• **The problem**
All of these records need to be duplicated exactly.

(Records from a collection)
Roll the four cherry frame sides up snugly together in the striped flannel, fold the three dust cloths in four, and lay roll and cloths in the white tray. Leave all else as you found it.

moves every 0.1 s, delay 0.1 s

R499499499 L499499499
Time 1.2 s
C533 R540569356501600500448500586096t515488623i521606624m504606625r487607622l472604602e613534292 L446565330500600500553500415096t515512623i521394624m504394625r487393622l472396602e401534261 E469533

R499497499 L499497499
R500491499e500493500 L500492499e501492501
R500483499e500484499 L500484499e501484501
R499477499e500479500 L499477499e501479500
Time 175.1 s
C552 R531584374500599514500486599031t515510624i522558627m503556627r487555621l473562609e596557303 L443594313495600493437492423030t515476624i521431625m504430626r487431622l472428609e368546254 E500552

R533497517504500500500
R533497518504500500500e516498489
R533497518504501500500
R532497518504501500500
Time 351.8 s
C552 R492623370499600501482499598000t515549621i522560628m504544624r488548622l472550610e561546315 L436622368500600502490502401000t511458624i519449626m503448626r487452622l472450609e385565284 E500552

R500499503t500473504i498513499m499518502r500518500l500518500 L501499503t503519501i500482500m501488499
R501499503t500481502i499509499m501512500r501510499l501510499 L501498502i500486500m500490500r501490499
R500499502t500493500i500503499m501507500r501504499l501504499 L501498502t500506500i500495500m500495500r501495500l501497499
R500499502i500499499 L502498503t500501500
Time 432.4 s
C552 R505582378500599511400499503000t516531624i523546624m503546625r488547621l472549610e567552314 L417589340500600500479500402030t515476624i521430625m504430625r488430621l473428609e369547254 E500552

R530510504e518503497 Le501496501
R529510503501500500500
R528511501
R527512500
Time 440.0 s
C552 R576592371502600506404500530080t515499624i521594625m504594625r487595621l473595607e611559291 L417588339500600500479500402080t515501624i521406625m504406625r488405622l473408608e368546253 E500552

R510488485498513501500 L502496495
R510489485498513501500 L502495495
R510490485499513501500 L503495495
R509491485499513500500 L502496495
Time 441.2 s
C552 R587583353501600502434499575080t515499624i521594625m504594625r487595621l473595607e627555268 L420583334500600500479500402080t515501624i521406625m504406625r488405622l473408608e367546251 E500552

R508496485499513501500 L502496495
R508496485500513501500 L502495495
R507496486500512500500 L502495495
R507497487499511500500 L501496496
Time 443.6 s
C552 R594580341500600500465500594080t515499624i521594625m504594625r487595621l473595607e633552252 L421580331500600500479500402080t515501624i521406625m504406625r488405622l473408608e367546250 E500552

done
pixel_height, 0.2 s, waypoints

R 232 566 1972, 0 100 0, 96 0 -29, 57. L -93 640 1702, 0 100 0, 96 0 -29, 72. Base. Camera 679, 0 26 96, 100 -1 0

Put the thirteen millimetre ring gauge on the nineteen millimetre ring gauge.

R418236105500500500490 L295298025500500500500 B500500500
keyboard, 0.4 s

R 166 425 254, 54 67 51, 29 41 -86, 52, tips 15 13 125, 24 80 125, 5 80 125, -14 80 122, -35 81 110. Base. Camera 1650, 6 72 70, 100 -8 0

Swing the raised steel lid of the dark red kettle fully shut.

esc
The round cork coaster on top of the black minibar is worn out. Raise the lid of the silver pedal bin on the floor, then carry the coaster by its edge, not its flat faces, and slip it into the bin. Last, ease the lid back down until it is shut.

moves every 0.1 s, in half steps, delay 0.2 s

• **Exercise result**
Roll the four cherry frame sides up snugly together in the striped flannel, fold the three dust cloths in four, and lay roll and cloths in the white tray. Leave all else as you found it.

moves every 0.1 s, delay 0.1 s

R499499499 L499499499
Time 1.2 s
C533 R540569356501600500448500586096t515488623i521606624m504606625r487607622l472604602e613534292 L446565330500600500553500415096t515512623i521394624m504394625r487393622l472396602e401534261 E469533

R499497499 L499497499
R500491499e500493500 L500492499e501492501
R500483499e500484499 L500484499e501484501
R499477499e500479500 L499477499e501479500
Time 175.1 s
C552 R531584374500599514500486599031t515510624i522558627m503556627r487555621l473562609e596557303 L443594313495600493437492423030t515476624i521431625m504430626r487431622l472428609e368546254 E500552

R533497517504500500500
R533497518504500500500e516498489
R533497518504501500500
R532497518504501500500
Time 351.8 s
C552 R492623370499600501482499598000t515549621i522560628m504544624r488548622l472550610e561546315 L436622368500600502490502401000t511458624i519449626m503448626r487452622l472450609e385565284 E500552

R500499503t500473504i498513499m499518502r500518500l500518500 L501499503t503519501i500482500m501488499
R501499503t500481502i499509499m501512500r501510499l501510499 L501498502i500486500m500490500r501490499
R500499502t500493500i500503499m501507500r501504499l501504499 L501498502t500506500i500495500m500495500r501495500l501497499
R500499502i500499499 L502498503t500501500
Time 432.4 s
C552 R505582378500599511400499503000t516531624i523546624m503546625r488547621l472549610e567552314 L417589340500600500479500402030t515476624i521430625m504430625r488430621l473428609e369547254 E500552

R530510504e518503497 Le501496501
R529510503501500500500
R528511501
R527512500
Time 440.0 s
C552 R576592371502600506404500530080t515499624i521594625m504594625r487595621l473595607e611559291 L417588339500600500479500402080t515501624i521406625m504406625r488405622l473408608e368546253 E500552

R510488485498513501500 L502496495
R510489485498513501500 L502495495
R510490485499513501500 L503495495
R509491485499513500500 L502496495
Time 441.2 s
C552 R587583353501600502434499575080t515499624i521594625m504594625r487595621l473595607e627555268 L420583334500600500479500402080t515501624i521406625m504406625r488405622l473408608e367546251 E500552

R508496485499513501500 L502496495
R508496485500513501500 L502495495
R507496486500512500500 L502495495
R507497487499511500500 L501496496
Time 443.6 s
C552 R594580341500600500465500594080t515499624i521594625m504594625r487595621l473595607e633552252 L421580331500600500479500402080t515501624i521406625m504406625r488405622l473408608e367546250 E500552

done
pixel_height, 0.2 s, waypoints

R 232 566 1972, 0 100 0, 96 0 -29, 57. L -93 640 1702, 0 100 0, 96 0 -29, 72. Base. Camera 679, 0 26 96, 100 -1 0

Put the thirteen millimetre ring gauge on the nineteen millimetre ring gauge.

R418236105500500500490 L295298025500500500500 B500500500
keyboard, 0.4 s

R 166 425 254, 54 67 51, 29 41 -86, 52, tips 15 13 125, 24 80 125, 5 80 125, -14 80 122, -35 81 110. Base. Camera 1650, 6 72 70, 100 -8 0

Swing the raised steel lid of the dark red kettle fully shut.

esc
The round cork coaster on top of the black minibar is worn out. Raise the lid of the silver pedal bin on the floor, then carry the coaster by its edge, not its flat faces, and slip it into the bin. Last, ease the lid back down until it is shut.

moves every 0.1 s, in half steps, delay 0.2 s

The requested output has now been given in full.